Correlation Between FARO Technologies and Genasys
Can any of the company-specific risk be diversified away by investing in both FARO Technologies and Genasys at the same time? Although using a correlation coefficient on its own may not help to predict future stock returns, this module helps to understand the diversifiable risk of combining FARO Technologies and Genasys into the same portfolio, which is an essential part of the fundamental portfolio management process.
By analyzing existing cross correlation between FARO Technologies and Genasys, you can compare the effects of market volatilities on FARO Technologies and Genasys and check how they will diversify away market risk if combined in the same portfolio for a given time horizon. You can also utilize pair trading strategies of matching a long position in FARO Technologies with a short position of Genasys. Check out your portfolio center. Please also check ongoing floating volatility patterns of FARO Technologies and Genasys.
Diversification Opportunities for FARO Technologies and Genasys
-0.39 | Correlation Coefficient |
Very good diversification
The 3 months correlation between FARO and Genasys is -0.39. Overlapping area represents the amount of risk that can be diversified away by holding FARO Technologies and Genasys in the same portfolio, assuming nothing else is changed. The correlation between historical prices or returns on Genasys and FARO Technologies is a relative statistical measure of the degree to which these equity instruments tend to move together. The correlation coefficient measures the extent to which returns on FARO Technologies are associated (or correlated) with Genasys. Values of the correlation coefficient range from -1 to +1, where. The correlation of zero (0) is possible when the price movement of Genasys has no effect on the direction of FARO Technologies i.e., FARO Technologies and Genasys go up and down completely randomly.
Pair Corralation between FARO Technologies and Genasys
Given the investment horizon of 90 days FARO Technologies is expected to generate 1.54 times more return on investment than Genasys. However, FARO Technologies is 1.54 times more volatile than Genasys. It trades about 0.25 of its potential returns per unit of risk. Genasys is currently generating about 0.2 per unit of risk. If you would invest 2,604 in FARO Technologies on November 2, 2024 and sell it today you would earn a total of 597.00 from holding FARO Technologies or generate 22.93% return on investment over 90 days.

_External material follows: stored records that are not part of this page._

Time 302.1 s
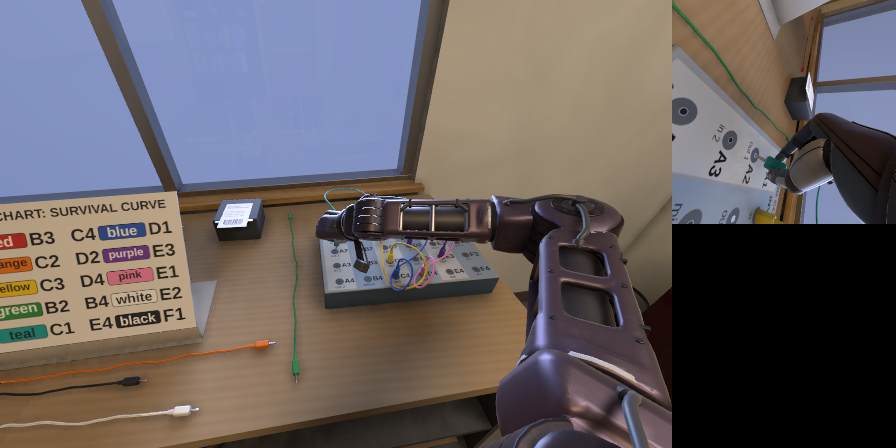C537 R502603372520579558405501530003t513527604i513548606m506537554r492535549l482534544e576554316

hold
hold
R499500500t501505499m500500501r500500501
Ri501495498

Time Period | 3 Months [change] |
Direction | Moves Against |
Strength | Insignificant |
Accuracy | 100.0% |
Values | Daily Returns |
FARO Technologies vs. Genasys
Performance |
Timeline |
FARO Technologies |
Genasys |
FARO Technologies and Genasys Volatility Contrast
Predicted Return Density |
Returns |
Pair Trading with FARO Technologies and Genasys
The main advantage of trading using opposite FARO Technologies and Genasys positions is that it hedges away some unsystematic risk. Because of two separate transactions, even if FARO Technologies position performs unexpectedly, Genasys can make up some of the losses. Pair trading also minimizes risk from directional movements in the market. For example, if an entire industry or sector drops because of unexpected headlines, the short position in Genasys will offset losses from the drop in Genasys' long position.FARO Technologies vs. Coherent | FARO Technologies vs. ESCO Technologies | FARO Technologies vs. Mesa Laboratories | FARO Technologies vs. Vishay Precision Group |
Check out your portfolio center.Note that this page's information should be used as a complementary analysis to find the right mix of equity instruments to add to your existing portfolios or create a brand new portfolio. You can also try the Piotroski F Score module to get Piotroski F Score based on the binary analysis strategy of nine different fundamentals.